Deze delusies zijn vaak erg complex en uitgebreid en werken samen om een verhaal te vormen. Delusies kunnen ook voorkomen bij depressie of bipolaire stoornis. Bepaalde overtuigingen die onderdeel zijn van een cultuur kunnen niet als delusies worden beschouwd (bijvoorbeeld dat overleden familieleden over je waken), behalve als deze extreem zijn.
Hallucinaties
Om te hallucineren hoef je niet altijd een stoornis te hebben. 15% van mentaal gezonde mensen horen soms stemmen, zoals hun geweten dat hen advies geeft. Deze hallucinaties zijn meestal kort van duur en komen voor bij stress, vermoeidheid of onder invloed van drugs. Hallucinaties van mensen met schizofrenie zijn frequenter, aanhoudender, complexer, bizarder en sluiten aan op de delusies. Geluidshallucinaties komen het meeste voor, hierbij worden vaak negatieve stemmen gehoord. Daarnaast zijn er ook visuele hallucinaties, tactiele hallucinaties (gevoel dat iets gebeurt aan de buitenkant van je lichaam) en somatische hallucinaties (gevoel dat iets gebeurt binnen het lichaam). Ook mensen met depressie of bipolaire stoornis kunnen hallucinaties hebben.
Ongeorganiseerd denken en praten
Het ongeorganiseerd denken van mensen met schizofrenie heet
formal thought disorder. Een belangrijke vorm is de neiging hebben om van het ene naar het andere onderwerp te gaan, die bijna niet gerelateerd aan elkaar zijn. Mannen met schizofrenie laten sterkere verslechtering zien in taal dan vrouwen.

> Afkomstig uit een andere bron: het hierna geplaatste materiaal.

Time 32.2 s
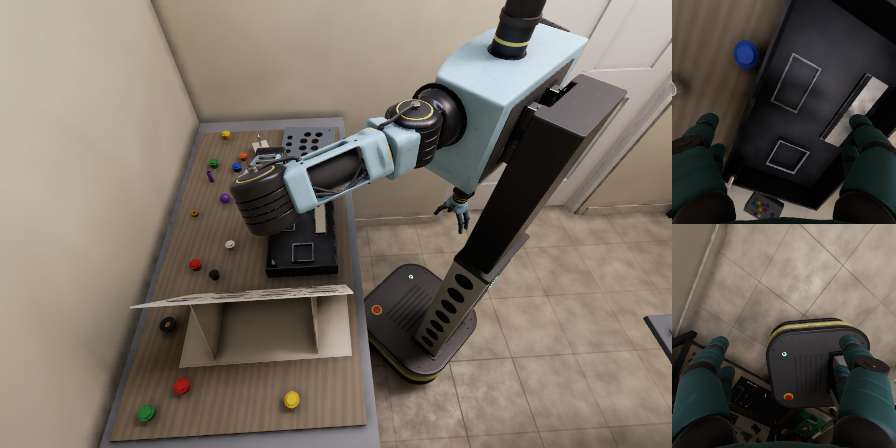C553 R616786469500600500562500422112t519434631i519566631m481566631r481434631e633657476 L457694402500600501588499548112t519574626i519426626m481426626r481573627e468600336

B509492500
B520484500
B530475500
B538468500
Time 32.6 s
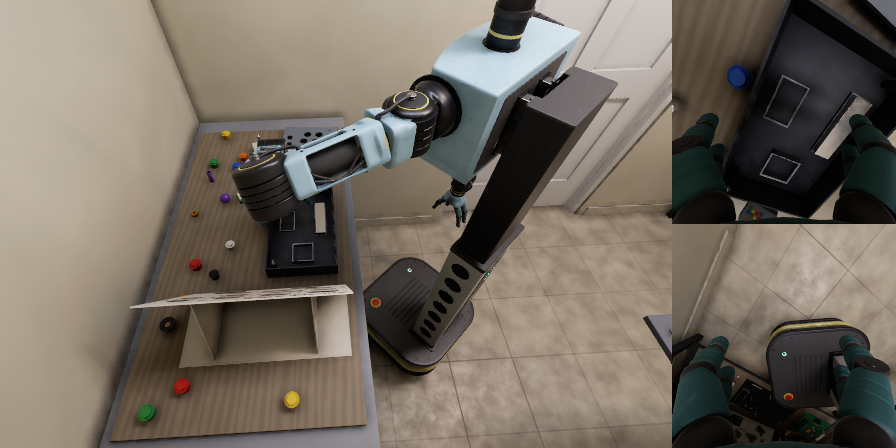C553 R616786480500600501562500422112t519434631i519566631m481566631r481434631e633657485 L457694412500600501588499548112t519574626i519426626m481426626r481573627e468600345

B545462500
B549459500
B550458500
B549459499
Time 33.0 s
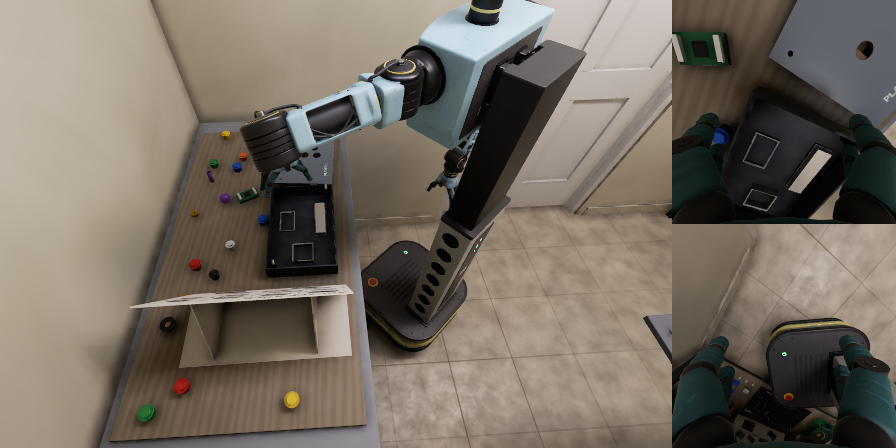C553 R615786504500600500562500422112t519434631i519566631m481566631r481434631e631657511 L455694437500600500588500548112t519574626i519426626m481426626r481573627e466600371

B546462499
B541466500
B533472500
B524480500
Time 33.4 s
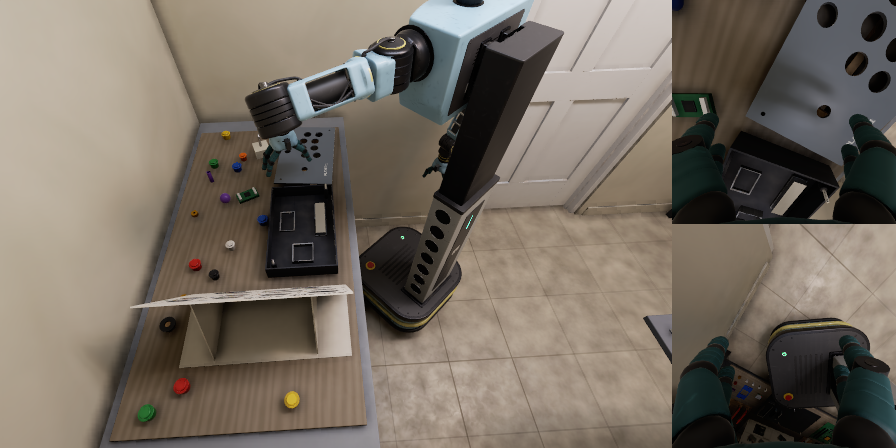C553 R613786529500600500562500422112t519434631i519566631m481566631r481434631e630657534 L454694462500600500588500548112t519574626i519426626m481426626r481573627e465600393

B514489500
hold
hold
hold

Ongeorganiseerd of catatonisch gedrag
Catatonia is ongeorganiseerd gedrag dat niet reageert op de omgeving. Bijvoorbeeld geen reactie geven op instructies (negativism), ongepast of bizar postuur of geen verbale/motor reacties (mutism). Daarnaast kan er ook sprake zijn van
catatonic excitement: de persoon beweegt dan extreem veel en vaak doelloos.
Negatieve symptomen
Negatieve symptomen heten zo omdat er verlies is van bepaalde kwaliteiten van de persoon, i.p.v. gedrag dat of gedachten die de persoon te sterk uit, zoals bij positieve symptomen. Daarnaast zijn negatieve symptomen sterker geassocieerd met slechte gevolgen omdat deze langer volhouden en moeilijk te behandelen zijn.
Beperkt affect
Bij beperkt affect is er een sterke afname of afwezigheid van emotionele expressie zoals gezichtsuitdrukkingen en oogcontact. De persoon kan een vlakke toon hebben, met weinig verandering in intonatie, ritme, tempo of luidheid om emotie aan te geven. Ook al uiten ze zich minder, dit betekent niet dat ze minder emotie ervaren.
Avolitie/asocialiteit
Avolitie is het niet kunnen volhouden van doelgericht gedrag; de persoon is dan fysiek langzaam en lijkt ongemotiveerd. De persoon kan de hele dag niks doen, en zichzelf niet verzorgen. Dit kan zich uiten in asocialiteit: geen behoefte hebben om met andere mensen te communiceren. Asocialiteit kan op zijn beurt weer leiden tot sociale isolatie.